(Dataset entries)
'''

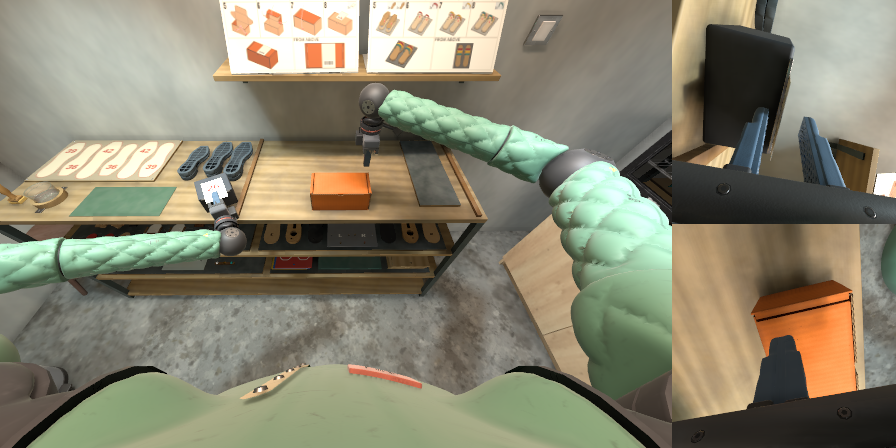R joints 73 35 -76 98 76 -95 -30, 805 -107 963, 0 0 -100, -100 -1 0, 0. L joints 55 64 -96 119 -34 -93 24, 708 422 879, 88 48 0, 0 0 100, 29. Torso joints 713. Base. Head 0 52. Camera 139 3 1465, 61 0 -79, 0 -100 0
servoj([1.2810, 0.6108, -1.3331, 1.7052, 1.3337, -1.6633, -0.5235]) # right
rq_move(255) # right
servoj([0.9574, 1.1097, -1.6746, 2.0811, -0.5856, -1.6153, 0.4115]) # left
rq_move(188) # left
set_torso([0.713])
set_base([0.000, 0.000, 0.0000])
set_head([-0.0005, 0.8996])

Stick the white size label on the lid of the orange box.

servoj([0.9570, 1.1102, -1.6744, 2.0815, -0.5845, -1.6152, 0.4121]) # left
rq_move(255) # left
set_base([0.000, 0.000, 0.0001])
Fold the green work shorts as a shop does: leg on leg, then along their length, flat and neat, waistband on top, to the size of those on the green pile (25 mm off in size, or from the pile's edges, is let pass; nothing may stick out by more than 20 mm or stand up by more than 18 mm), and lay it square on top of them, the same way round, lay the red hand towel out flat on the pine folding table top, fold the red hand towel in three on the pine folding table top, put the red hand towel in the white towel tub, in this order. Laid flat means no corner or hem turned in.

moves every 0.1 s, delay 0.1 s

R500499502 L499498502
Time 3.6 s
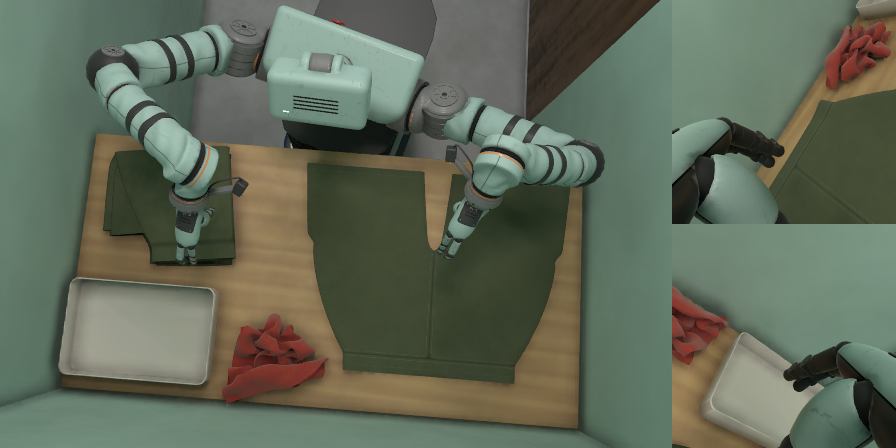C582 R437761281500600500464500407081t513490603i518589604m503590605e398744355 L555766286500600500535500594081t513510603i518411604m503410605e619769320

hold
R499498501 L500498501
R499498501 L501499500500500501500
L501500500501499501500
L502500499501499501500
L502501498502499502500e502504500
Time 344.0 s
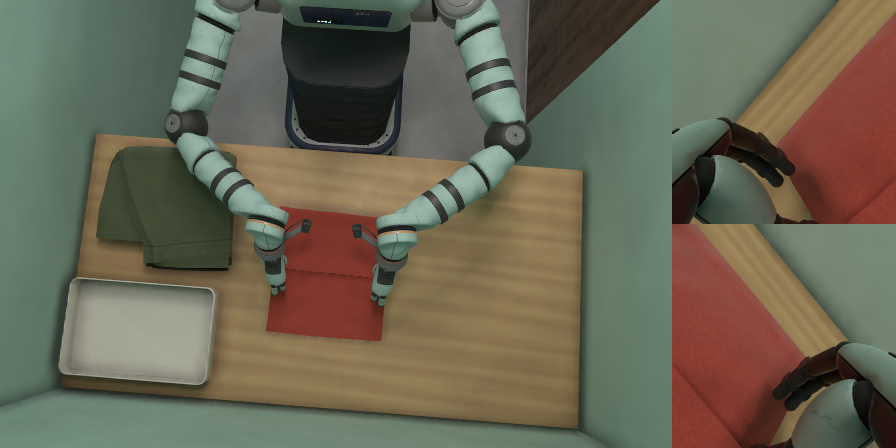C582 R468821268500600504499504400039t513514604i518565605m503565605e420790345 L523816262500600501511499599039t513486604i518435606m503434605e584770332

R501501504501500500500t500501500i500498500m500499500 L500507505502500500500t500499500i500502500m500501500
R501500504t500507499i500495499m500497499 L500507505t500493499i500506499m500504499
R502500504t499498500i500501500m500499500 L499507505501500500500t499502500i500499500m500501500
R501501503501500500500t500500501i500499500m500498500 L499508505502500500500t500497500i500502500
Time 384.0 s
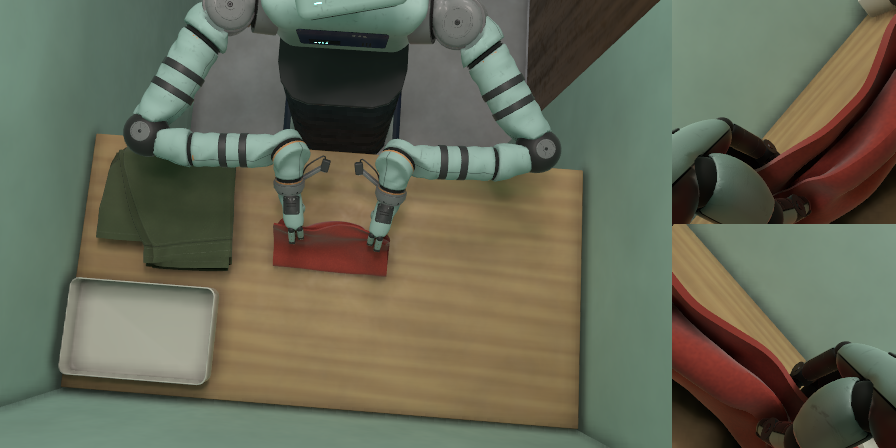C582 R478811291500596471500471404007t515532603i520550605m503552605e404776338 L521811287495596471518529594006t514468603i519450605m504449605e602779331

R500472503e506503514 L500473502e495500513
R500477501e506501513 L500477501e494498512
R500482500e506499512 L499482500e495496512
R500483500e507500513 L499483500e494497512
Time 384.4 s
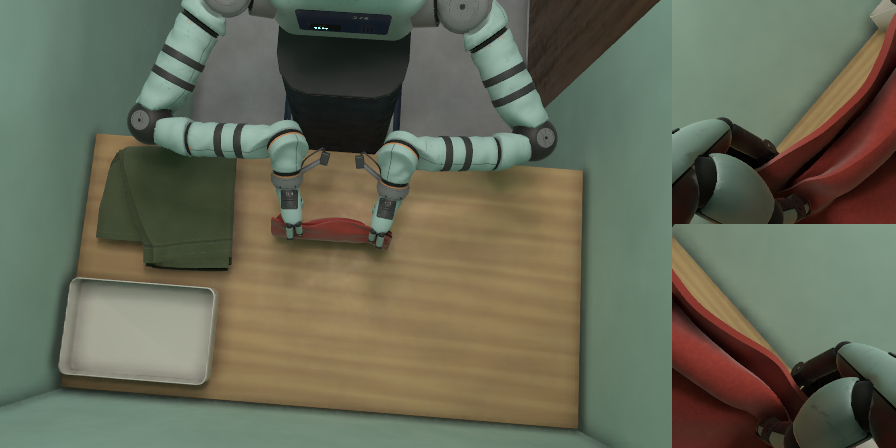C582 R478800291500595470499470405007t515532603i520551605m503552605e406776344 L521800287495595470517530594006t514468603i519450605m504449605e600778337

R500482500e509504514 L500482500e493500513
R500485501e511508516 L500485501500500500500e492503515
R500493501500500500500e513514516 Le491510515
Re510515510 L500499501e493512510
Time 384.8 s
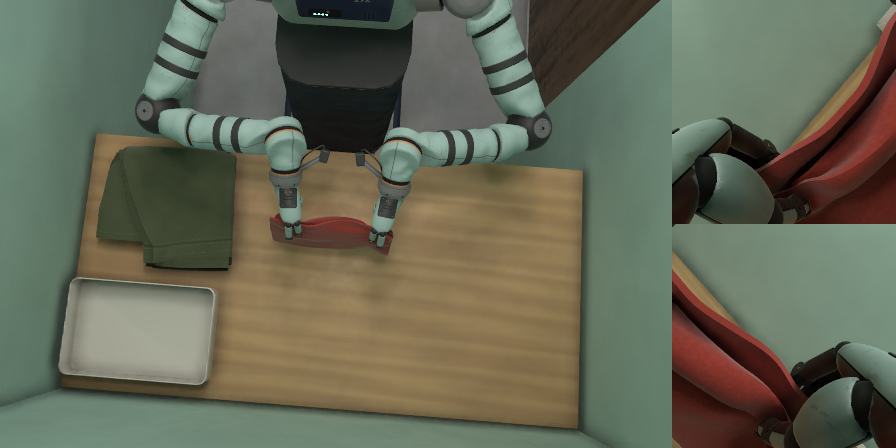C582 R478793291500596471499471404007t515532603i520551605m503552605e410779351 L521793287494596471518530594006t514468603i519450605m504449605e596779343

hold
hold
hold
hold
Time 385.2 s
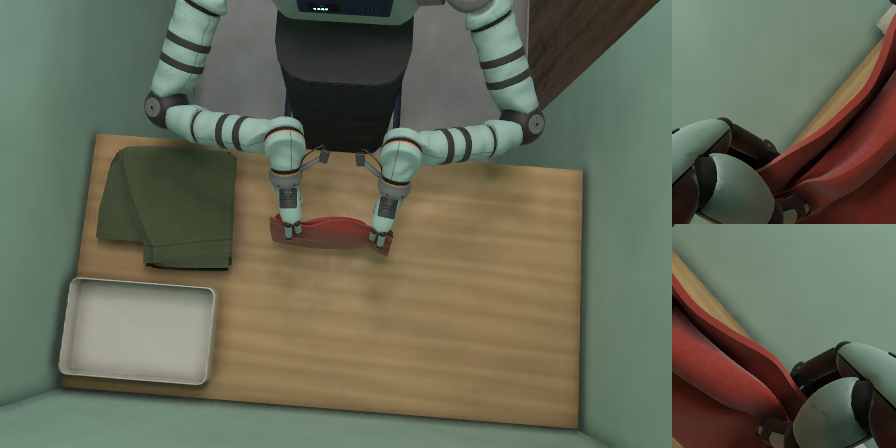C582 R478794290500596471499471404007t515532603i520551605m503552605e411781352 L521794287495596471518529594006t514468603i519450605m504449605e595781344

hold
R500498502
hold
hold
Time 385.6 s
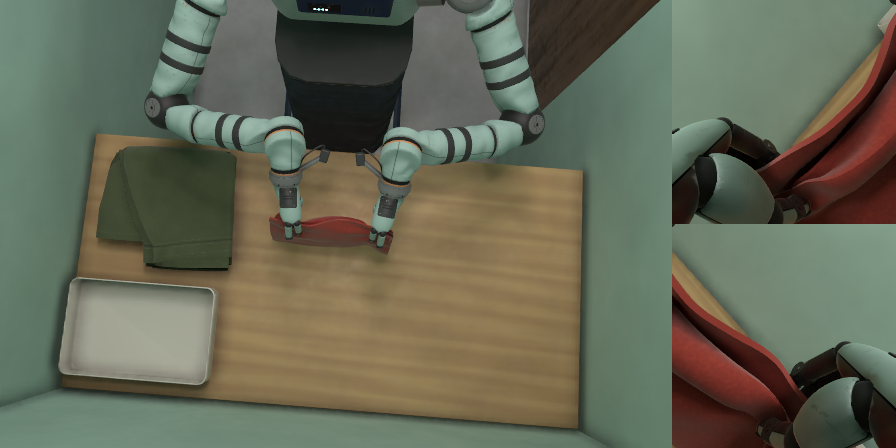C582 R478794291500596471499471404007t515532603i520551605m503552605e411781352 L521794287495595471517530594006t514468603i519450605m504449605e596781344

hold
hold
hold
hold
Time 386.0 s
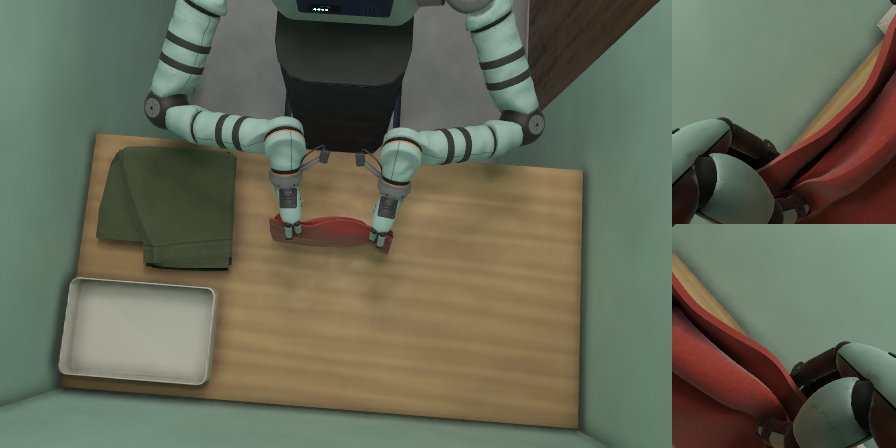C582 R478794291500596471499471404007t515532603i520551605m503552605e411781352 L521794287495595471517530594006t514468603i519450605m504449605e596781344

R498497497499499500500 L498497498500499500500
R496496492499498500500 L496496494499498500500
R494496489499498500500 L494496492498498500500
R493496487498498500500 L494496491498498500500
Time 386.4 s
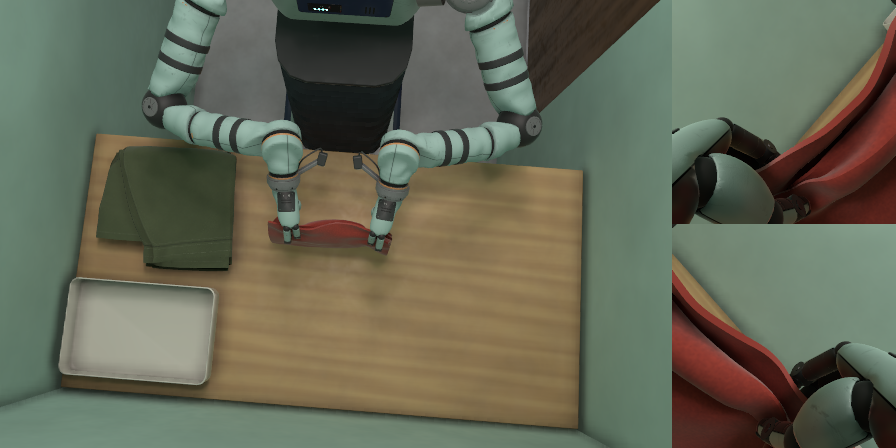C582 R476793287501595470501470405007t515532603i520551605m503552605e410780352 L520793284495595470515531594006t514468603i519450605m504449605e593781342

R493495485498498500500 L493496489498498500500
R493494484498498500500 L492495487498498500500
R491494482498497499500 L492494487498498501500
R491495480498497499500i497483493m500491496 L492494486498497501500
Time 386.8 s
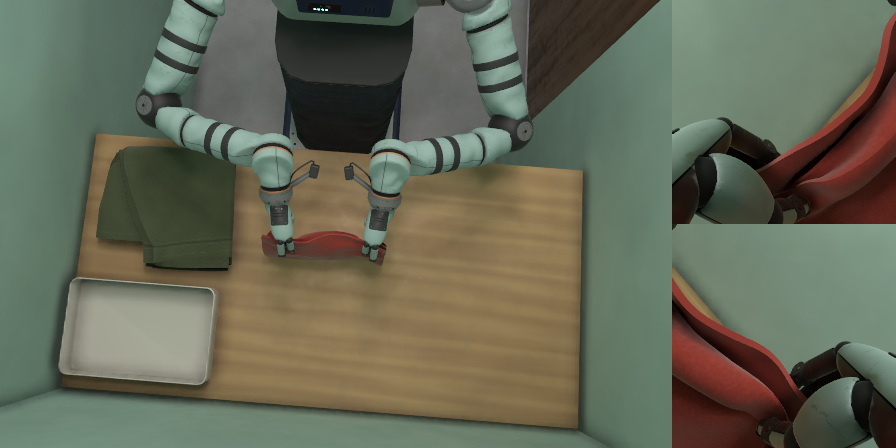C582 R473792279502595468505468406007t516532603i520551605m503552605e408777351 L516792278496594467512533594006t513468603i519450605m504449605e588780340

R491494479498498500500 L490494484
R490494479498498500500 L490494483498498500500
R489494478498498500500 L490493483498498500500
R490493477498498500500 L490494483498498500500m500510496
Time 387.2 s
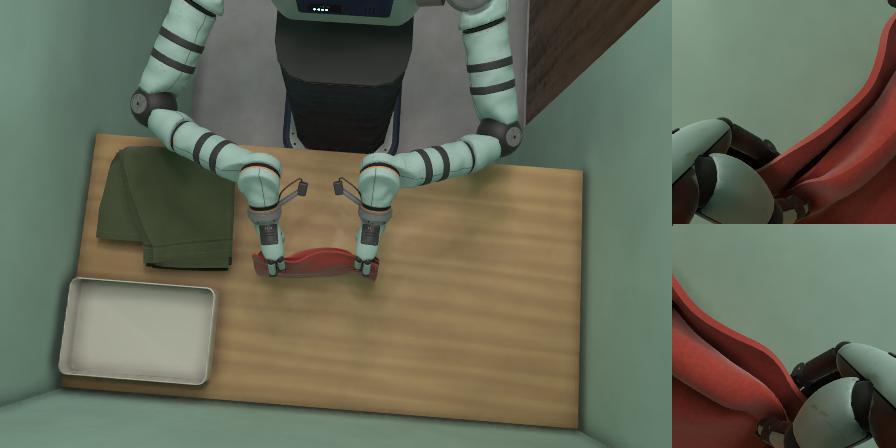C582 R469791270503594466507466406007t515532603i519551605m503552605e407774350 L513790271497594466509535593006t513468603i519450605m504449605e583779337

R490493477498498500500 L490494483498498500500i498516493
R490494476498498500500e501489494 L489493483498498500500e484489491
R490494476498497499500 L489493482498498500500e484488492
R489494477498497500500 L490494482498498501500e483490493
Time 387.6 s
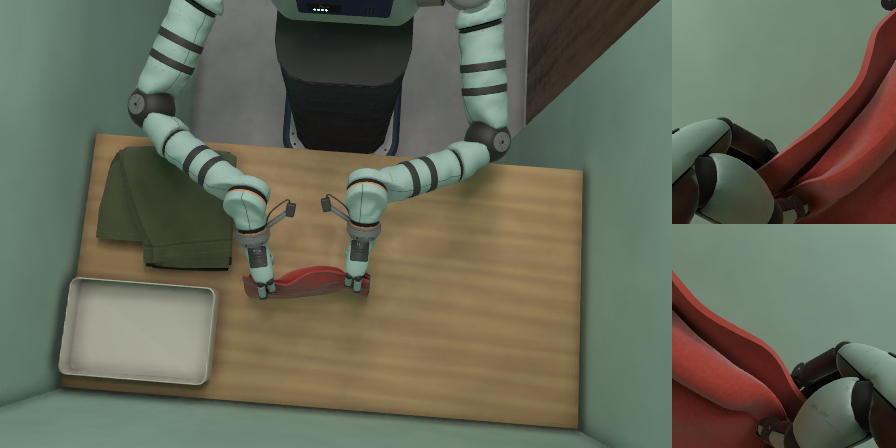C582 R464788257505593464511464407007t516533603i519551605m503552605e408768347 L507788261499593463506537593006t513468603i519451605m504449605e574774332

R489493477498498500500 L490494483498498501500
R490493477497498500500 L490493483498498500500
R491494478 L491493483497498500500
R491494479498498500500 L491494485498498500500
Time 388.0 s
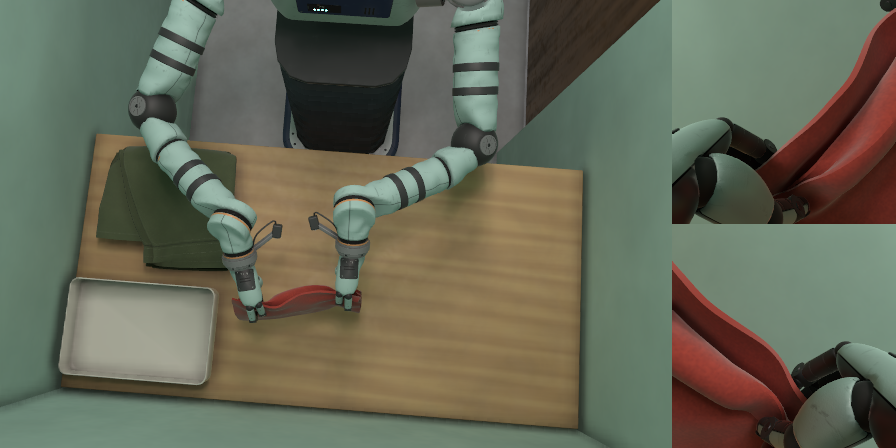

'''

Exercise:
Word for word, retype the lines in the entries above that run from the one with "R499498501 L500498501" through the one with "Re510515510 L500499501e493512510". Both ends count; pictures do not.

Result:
R499498501 L500498501
R499498501 L501499500500500501500
L501500500501499501500
L502500499501499501500
L502501498502499502500e502504500
Time 344.0 s
C582 R468821268500600504499504400039t513514604i518565605m503565605e420790345 L523816262500600501511499599039t513486604i518435606m503434605e584770332

R501501504501500500500t500501500i500498500m500499500 L500507505502500500500t500499500i500502500m500501500
R501500504t500507499i500495499m500497499 L500507505t500493499i500506499m500504499
R502500504t499498500i500501500m500499500 L499507505501500500500t499502500i500499500m500501500
R501501503501500500500t500500501i500499500m500498500 L499508505502500500500t500497500i500502500
Time 384.0 s
C582 R478811291500596471500471404007t515532603i520550605m503552605e404776338 L521811287495596471518529594006t514468603i519450605m504449605e602779331

R500472503e506503514 L500473502e495500513
R500477501e506501513 L500477501e494498512
R500482500e506499512 L499482500e495496512
R500483500e507500513 L499483500e494497512
Time 384.4 s
C582 R478800291500595470499470405007t515532603i520551605m503552605e406776344 L521800287495595470517530594006t514468603i519450605m504449605e600778337

R500482500e509504514 L500482500e493500513
R500485501e511508516 L500485501500500500500e492503515
R500493501500500500500e513514516 Le491510515
Re510515510 L500499501e493512510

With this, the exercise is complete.